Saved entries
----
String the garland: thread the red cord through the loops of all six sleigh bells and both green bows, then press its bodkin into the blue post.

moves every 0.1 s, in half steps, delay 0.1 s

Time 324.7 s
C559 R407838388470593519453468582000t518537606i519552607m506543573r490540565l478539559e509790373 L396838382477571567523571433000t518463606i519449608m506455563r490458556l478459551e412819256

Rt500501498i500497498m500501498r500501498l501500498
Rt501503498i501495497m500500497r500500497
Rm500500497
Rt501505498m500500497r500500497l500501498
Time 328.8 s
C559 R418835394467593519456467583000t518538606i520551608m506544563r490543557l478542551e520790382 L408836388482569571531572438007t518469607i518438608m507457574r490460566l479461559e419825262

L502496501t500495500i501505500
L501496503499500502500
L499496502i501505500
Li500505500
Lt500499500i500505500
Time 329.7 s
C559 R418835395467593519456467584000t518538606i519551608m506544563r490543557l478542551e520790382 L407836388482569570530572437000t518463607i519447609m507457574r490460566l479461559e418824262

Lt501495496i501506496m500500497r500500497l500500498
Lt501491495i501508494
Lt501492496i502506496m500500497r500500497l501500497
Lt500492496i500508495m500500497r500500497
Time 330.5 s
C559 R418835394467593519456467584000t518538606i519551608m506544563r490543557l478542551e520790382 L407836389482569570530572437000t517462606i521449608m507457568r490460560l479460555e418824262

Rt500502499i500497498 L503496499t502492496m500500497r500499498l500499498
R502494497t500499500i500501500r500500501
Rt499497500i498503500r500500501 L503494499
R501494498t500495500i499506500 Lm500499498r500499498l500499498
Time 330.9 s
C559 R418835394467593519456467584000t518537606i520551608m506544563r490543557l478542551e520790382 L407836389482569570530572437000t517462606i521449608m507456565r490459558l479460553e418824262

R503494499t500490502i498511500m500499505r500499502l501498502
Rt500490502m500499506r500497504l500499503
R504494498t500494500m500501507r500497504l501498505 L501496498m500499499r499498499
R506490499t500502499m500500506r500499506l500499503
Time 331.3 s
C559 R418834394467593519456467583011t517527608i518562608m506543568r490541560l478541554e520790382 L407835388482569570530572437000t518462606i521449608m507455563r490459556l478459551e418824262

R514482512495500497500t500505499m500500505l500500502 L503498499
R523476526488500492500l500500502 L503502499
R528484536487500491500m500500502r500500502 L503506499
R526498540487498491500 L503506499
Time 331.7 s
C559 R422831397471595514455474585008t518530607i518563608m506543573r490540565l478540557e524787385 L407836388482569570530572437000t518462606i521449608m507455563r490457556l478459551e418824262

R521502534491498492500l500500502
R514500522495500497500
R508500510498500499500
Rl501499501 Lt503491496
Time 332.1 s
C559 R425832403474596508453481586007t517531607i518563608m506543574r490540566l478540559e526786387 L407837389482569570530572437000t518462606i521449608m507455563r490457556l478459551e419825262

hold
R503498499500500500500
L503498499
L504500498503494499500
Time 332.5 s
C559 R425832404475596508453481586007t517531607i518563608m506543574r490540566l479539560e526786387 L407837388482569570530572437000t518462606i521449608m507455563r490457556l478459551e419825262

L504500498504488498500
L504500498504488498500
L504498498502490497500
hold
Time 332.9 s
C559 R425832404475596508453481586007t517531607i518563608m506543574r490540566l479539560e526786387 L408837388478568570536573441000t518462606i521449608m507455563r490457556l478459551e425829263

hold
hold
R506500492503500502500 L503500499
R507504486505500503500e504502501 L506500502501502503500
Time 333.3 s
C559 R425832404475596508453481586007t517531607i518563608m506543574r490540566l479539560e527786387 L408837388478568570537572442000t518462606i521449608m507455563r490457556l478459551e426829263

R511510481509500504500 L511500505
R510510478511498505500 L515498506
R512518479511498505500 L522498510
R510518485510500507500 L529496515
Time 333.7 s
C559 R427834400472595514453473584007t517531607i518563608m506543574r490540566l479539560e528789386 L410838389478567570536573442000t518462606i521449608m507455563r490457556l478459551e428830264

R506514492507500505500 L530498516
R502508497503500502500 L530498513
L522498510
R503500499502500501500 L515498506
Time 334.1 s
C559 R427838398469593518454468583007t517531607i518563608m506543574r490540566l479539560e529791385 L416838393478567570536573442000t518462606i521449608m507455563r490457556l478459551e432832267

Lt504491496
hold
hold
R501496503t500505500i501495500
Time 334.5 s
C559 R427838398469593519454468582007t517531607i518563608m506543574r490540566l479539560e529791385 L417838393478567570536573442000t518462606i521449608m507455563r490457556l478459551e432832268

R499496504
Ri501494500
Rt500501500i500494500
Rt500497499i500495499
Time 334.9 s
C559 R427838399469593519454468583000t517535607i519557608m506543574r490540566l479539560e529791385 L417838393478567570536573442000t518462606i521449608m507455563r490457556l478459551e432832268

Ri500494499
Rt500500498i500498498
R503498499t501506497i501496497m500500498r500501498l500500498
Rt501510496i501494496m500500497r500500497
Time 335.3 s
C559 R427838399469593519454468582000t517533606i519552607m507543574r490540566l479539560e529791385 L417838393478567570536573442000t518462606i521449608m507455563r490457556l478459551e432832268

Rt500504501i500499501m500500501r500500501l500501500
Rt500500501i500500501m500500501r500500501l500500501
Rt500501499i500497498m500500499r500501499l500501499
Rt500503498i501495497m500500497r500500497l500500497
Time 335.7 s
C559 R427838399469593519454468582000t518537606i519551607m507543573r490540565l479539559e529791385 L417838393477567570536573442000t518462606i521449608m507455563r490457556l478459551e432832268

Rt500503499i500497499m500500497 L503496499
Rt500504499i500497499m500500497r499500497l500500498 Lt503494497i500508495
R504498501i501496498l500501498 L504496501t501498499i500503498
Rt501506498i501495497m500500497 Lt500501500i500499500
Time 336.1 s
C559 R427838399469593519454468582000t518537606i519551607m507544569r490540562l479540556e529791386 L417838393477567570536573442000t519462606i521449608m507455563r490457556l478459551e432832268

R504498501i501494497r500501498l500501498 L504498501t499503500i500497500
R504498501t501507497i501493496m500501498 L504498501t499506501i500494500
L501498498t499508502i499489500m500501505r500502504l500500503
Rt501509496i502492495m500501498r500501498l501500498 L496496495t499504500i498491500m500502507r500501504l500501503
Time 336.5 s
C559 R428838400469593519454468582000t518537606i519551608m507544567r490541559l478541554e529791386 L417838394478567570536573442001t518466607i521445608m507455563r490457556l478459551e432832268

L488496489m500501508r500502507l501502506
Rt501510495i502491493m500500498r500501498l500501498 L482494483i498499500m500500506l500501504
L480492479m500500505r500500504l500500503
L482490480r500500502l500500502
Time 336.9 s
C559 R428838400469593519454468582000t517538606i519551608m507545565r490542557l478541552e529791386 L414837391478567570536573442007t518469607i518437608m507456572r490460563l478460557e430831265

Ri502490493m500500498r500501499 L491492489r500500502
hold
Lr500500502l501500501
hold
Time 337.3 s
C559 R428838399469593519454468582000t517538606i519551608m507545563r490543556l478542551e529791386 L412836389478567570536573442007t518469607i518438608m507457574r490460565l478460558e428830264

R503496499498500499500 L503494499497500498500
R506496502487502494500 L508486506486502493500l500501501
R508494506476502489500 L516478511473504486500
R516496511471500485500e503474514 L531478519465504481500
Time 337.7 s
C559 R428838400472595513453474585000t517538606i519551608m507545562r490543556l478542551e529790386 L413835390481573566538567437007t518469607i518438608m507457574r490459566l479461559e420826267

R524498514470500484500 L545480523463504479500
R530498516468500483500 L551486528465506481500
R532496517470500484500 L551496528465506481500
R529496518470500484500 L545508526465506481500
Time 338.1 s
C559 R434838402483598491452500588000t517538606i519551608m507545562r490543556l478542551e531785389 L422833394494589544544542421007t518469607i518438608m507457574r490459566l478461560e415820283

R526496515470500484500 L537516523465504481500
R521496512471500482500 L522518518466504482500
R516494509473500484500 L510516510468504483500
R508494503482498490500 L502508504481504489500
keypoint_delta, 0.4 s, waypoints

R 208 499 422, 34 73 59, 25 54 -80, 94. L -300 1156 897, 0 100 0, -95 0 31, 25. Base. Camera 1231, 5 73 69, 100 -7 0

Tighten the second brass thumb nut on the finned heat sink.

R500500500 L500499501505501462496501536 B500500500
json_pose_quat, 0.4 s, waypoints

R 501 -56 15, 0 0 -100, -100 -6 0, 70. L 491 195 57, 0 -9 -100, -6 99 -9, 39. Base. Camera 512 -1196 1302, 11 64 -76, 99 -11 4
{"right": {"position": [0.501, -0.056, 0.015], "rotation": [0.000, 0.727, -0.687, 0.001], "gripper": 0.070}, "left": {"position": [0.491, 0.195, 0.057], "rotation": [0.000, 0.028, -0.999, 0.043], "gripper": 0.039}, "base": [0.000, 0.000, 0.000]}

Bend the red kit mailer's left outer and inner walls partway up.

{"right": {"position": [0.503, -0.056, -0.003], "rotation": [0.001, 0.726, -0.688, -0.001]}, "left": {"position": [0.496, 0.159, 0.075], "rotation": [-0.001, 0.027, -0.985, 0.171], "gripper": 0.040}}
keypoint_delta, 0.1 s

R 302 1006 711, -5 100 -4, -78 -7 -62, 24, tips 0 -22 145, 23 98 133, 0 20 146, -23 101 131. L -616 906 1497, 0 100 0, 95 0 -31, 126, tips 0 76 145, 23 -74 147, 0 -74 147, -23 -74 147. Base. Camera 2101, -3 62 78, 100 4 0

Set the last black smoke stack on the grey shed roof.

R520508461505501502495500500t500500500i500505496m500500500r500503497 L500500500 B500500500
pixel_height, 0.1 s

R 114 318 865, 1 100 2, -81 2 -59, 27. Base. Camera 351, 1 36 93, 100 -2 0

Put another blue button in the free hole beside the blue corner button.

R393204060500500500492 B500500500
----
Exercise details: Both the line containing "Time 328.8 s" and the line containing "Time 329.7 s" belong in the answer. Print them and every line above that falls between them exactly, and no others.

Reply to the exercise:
Time 328.8 s
C559 R418835394467593519456467583000t518538606i520551608m506544563r490543557l478542551e520790382 L408836388482569571531572438007t518469607i518438608m507457574r490460566l479461559e419825262

L502496501t500495500i501505500
L501496503499500502500
L499496502i501505500
Li500505500
Lt500499500i500505500
Time 329.7 s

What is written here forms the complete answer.